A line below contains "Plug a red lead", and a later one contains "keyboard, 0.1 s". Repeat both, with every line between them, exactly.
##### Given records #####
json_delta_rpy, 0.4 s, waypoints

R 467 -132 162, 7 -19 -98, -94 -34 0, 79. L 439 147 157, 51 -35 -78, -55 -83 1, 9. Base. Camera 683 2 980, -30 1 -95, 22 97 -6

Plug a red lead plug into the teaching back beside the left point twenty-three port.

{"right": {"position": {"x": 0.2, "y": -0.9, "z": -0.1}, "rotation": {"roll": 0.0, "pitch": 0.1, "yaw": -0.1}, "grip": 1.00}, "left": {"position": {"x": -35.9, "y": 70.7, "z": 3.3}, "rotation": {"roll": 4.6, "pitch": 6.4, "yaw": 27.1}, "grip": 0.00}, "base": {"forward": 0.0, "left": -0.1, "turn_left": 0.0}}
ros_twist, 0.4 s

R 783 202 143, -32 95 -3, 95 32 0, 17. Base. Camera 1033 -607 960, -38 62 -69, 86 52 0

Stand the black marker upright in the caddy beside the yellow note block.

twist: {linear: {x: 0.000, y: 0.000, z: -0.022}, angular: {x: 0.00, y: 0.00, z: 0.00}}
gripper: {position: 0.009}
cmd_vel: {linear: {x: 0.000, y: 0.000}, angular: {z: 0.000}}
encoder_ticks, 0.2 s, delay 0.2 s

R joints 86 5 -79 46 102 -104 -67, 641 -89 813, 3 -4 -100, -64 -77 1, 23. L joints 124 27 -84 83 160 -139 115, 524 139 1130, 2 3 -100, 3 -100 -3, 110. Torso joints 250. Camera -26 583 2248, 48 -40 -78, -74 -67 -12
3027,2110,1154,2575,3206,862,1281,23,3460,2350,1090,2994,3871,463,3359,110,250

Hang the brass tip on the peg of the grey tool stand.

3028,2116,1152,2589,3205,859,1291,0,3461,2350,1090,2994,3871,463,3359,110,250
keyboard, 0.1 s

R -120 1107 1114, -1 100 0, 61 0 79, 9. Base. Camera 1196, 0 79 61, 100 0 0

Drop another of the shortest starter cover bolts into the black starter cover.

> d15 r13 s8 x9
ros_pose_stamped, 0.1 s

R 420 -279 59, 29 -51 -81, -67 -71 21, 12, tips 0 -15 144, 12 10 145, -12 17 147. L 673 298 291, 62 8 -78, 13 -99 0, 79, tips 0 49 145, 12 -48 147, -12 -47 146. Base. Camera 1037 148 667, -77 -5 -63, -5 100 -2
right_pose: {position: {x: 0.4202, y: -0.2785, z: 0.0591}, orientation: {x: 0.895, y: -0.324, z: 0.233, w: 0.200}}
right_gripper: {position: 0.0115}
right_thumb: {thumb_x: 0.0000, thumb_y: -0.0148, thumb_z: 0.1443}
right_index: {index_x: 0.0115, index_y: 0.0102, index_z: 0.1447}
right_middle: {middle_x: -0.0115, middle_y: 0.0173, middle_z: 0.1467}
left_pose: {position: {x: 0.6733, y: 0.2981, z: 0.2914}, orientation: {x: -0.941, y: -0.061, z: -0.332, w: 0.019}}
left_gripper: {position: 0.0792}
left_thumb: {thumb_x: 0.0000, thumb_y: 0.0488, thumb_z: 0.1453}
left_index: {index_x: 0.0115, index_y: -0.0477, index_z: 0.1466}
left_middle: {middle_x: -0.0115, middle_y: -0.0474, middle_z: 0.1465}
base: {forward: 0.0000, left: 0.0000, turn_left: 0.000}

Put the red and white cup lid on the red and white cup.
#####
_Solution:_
Plug a red lead plug into the teaching back beside the left point twenty-three port.

{"right": {"position": {"x": 0.2, "y": -0.9, "z": -0.1}, "rotation": {"roll": 0.0, "pitch": 0.1, "yaw": -0.1}, "grip": 1.00}, "left": {"position": {"x": -35.9, "y": 70.7, "z": 3.3}, "rotation": {"roll": 4.6, "pitch": 6.4, "yaw": 27.1}, "grip": 0.00}, "base": {"forward": 0.0, "left": -0.1, "turn_left": 0.0}}
ros_twist, 0.4 s

R 783 202 143, -32 95 -3, 95 32 0, 17. Base. Camera 1033 -607 960, -38 62 -69, 86 52 0

Stand the black marker upright in the caddy beside the yellow note block.

twist: {linear: {x: 0.000, y: 0.000, z: -0.022}, angular: {x: 0.00, y: 0.00, z: 0.00}}
gripper: {position: 0.009}
cmd_vel: {linear: {x: 0.000, y: 0.000}, angular: {z: 0.000}}
encoder_ticks, 0.2 s, delay 0.2 s

R joints 86 5 -79 46 102 -104 -67, 641 -89 813, 3 -4 -100, -64 -77 1, 23. L joints 124 27 -84 83 160 -139 115, 524 139 1130, 2 3 -100, 3 -100 -3, 110. Torso joints 250. Camera -26 583 2248, 48 -40 -78, -74 -67 -12
3027,2110,1154,2575,3206,862,1281,23,3460,2350,1090,2994,3871,463,3359,110,250

Hang the brass tip on the peg of the grey tool stand.

3028,2116,1152,2589,3205,859,1291,0,3461,2350,1090,2994,3871,463,3359,110,250
keyboard, 0.1 s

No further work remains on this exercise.